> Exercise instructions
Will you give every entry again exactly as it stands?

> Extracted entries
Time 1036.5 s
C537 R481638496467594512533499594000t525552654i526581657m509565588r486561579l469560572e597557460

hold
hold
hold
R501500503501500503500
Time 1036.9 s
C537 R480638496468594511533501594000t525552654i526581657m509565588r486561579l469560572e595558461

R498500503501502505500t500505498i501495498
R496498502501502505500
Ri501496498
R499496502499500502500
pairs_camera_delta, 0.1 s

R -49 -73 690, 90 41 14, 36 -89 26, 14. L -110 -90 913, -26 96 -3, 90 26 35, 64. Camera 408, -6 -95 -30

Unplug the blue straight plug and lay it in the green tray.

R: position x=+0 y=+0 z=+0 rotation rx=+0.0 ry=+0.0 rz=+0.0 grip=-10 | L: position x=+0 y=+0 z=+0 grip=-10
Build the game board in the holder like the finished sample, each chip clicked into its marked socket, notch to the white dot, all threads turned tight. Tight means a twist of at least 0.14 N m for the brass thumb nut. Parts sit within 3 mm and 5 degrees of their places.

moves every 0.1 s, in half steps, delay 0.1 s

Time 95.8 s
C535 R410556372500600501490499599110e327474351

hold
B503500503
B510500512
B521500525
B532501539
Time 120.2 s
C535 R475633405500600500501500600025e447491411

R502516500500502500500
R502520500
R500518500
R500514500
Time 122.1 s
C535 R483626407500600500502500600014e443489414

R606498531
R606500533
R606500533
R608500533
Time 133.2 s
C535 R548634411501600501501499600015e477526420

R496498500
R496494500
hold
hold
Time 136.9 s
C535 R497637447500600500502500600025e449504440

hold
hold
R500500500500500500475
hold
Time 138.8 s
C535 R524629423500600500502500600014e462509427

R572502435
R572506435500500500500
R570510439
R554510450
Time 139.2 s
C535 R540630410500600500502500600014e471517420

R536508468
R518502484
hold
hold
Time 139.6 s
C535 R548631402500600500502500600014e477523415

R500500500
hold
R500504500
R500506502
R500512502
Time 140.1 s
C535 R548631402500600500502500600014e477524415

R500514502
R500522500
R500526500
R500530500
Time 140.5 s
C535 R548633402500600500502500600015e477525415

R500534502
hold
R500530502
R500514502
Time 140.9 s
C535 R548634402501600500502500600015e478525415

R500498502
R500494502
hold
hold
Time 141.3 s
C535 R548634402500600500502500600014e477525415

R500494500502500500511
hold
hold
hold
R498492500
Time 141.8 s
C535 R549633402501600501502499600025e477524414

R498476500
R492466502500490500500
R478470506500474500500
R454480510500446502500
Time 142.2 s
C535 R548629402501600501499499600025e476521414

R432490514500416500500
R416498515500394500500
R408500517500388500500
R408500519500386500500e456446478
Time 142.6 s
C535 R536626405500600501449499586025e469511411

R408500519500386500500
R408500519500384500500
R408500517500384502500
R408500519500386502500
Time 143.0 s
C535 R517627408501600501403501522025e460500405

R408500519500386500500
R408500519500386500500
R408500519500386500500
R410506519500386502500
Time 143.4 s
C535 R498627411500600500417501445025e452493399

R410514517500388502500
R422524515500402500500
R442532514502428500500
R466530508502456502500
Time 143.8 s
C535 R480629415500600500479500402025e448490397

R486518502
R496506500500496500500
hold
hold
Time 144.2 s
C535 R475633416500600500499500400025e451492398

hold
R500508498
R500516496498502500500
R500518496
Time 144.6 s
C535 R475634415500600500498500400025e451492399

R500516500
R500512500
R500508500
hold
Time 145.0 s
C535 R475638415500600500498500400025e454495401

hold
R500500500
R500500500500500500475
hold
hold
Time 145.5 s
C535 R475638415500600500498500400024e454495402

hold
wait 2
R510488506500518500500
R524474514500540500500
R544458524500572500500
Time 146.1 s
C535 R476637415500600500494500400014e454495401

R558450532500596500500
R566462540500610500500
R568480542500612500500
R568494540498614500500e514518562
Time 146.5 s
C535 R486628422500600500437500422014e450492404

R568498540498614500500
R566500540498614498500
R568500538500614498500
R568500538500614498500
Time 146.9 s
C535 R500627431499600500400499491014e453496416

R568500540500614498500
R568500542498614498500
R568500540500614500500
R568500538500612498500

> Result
Time 1036.5 s
C537 R481638496467594512533499594000t525552654i526581657m509565588r486561579l469560572e597557460

hold
hold
hold
R501500503501500503500
Time 1036.9 s
C537 R480638496468594511533501594000t525552654i526581657m509565588r486561579l469560572e595558461

R498500503501502505500t500505498i501495498
R496498502501502505500
Ri501496498
R499496502499500502500
pairs_camera_delta, 0.1 s

R -49 -73 690, 90 41 14, 36 -89 26, 14. L -110 -90 913, -26 96 -3, 90 26 35, 64. Camera 408, -6 -95 -30

Unplug the blue straight plug and lay it in the green tray.

R: position x=+0 y=+0 z=+0 rotation rx=+0.0 ry=+0.0 rz=+0.0 grip=-10 | L: position x=+0 y=+0 z=+0 grip=-10
Build the game board in the holder like the finished sample, each chip clicked into its marked socket, notch to the white dot, all threads turned tight. Tight means a twist of at least 0.14 N m for the brass thumb nut. Parts sit within 3 mm and 5 degrees of their places.

moves every 0.1 s, in half steps, delay 0.1 s

Time 95.8 s
C535 R410556372500600501490499599110e327474351

hold
B503500503
B510500512
B521500525
B532501539
Time 120.2 s
C535 R475633405500600500501500600025e447491411

R502516500500502500500
R502520500
R500518500
R500514500
Time 122.1 s
C535 R483626407500600500502500600014e443489414

R606498531
R606500533
R606500533
R608500533
Time 133.2 s
C535 R548634411501600501501499600015e477526420

R496498500
R496494500
hold
hold
Time 136.9 s
C535 R497637447500600500502500600025e449504440

hold
hold
R500500500500500500475
hold
Time 138.8 s
C535 R524629423500600500502500600014e462509427

R572502435
R572506435500500500500
R570510439
R554510450
Time 139.2 s
C535 R540630410500600500502500600014e471517420

R536508468
R518502484
hold
hold
Time 139.6 s
C535 R548631402500600500502500600014e477523415

R500500500
hold
R500504500
R500506502
R500512502
Time 140.1 s
C535 R548631402500600500502500600014e477524415

R500514502
R500522500
R500526500
R500530500
Time 140.5 s
C535 R548633402500600500502500600015e477525415

R500534502
hold
R500530502
R500514502
Time 140.9 s
C535 R548634402501600500502500600015e478525415

R500498502
R500494502
hold
hold
Time 141.3 s
C535 R548634402500600500502500600014e477525415

R500494500502500500511
hold
hold
hold
R498492500
Time 141.8 s
C535 R549633402501600501502499600025e477524414

R498476500
R492466502500490500500
R478470506500474500500
R454480510500446502500
Time 142.2 s
C535 R548629402501600501499499600025e476521414

R432490514500416500500
R416498515500394500500
R408500517500388500500
R408500519500386500500e456446478
Time 142.6 s
C535 R536626405500600501449499586025e469511411

R408500519500386500500
R408500519500384500500
R408500517500384502500
R408500519500386502500
Time 143.0 s
C535 R517627408501600501403501522025e460500405

R408500519500386500500
R408500519500386500500
R408500519500386500500
R410506519500386502500
Time 143.4 s
C535 R498627411500600500417501445025e452493399

R410514517500388502500
R422524515500402500500
R442532514502428500500
R466530508502456502500
Time 143.8 s
C535 R480629415500600500479500402025e448490397

R486518502
R496506500500496500500
hold
hold
Time 144.2 s
C535 R475633416500600500499500400025e451492398

hold
R500508498
R500516496498502500500
R500518496
Time 144.6 s
C535 R475634415500600500498500400025e451492399

R500516500
R500512500
R500508500
hold
Time 145.0 s
C535 R475638415500600500498500400025e454495401

hold
R500500500
R500500500500500500475
hold
hold
Time 145.5 s
C535 R475638415500600500498500400024e454495402

hold
wait 2
R510488506500518500500
R524474514500540500500
R544458524500572500500
Time 146.1 s
C535 R476637415500600500494500400014e454495401

R558450532500596500500
R566462540500610500500
R568480542500612500500
R568494540498614500500e514518562
Time 146.5 s
C535 R486628422500600500437500422014e450492404

R568498540498614500500
R566500540498614498500
R568500538500614498500
R568500538500614498500
Time 146.9 s
C535 R500627431499600500400499491014e453496416

R568500540500614498500
R568500542498614498500
R568500540500614500500
R568500538500612498500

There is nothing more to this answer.